The FCC's precision ag task force will convene Jan. 31 at 10 a.m. EST in person for its first meeting of its rechartered term, said a public notice Wednesday in docket 19-329. The task force will meet to introduce members, review the group's duties, and begin discussing strategies to advance broadband deployment on agricultural lands and promote precision ag. The notice also announced task force membership. Michael Adelaine, South Dakota State University chief information officer emeritus, was appointed chair. The previous chair was Teddy Bekele, Land O'Lakes chief technology officer.

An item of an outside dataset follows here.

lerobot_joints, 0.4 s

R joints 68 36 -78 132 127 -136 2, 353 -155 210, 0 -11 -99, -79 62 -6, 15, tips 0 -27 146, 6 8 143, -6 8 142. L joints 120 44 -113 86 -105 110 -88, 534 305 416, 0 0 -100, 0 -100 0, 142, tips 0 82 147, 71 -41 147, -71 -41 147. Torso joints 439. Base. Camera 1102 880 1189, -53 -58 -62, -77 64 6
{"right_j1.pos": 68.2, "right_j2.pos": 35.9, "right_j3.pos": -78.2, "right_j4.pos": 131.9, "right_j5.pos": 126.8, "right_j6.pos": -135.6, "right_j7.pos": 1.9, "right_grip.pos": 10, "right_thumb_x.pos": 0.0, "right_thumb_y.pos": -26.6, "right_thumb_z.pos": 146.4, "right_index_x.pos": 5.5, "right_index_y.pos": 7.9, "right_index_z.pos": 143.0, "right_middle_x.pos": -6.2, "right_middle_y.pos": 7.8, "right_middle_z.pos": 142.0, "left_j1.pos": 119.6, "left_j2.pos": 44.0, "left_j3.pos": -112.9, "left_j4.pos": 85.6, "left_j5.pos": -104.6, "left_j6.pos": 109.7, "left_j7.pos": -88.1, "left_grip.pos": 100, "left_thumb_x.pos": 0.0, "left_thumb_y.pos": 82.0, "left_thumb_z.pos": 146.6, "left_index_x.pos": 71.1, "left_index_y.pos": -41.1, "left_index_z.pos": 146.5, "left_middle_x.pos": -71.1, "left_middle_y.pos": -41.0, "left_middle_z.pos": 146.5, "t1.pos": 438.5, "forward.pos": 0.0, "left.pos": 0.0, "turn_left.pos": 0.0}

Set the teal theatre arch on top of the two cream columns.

Verizon warned in an SEC filing Wednesday it will take a $5.8 billion impairment charge in Q4 reflecting "secular declines" in its Business Group. An “impairment test determined that the fair value of the Business reporting unit was less than its carrying value," Verizon said. The carrier is slated to release Q4 results Tuesday.
NTCA and ACA Connects urged the Advisory Council on Historic Preservation Tuesday to adopt the FCC's proposal to amend a 2017 rule simplifying the historic preservation review process for communications providers. Streamlining the review process will give providers more flexibility when seeking to deploy federally funded broadband infrastructure, the groups said in a news release. The will ensure providers can "utilize game-changing broadband funding" to "more effectively and efficiently" close the digital divide, ACA Connects President-CEO Grant Spellmeyer said. It's "critical to balance important historic preservation considerations and minimizing burdens and delays in network construction," said NTCA Executive Vice President Mike Romano.
The rule requiring covered 988 service providers and originating service providers to report outages that potentially affect the 988 suicide and crisis Lifeline becomes effective Feb. 15, according to a notice for Tuesday's Federal Register. Notifications must go to the FCC network outage reporting system, the Substance Abuse and Mental Health Services Administration, the Department of Veterans Affairs and the 988 Lifeline administrator. The FCC approved a 988 outage reporting order 4-0 in July (see 2307200041).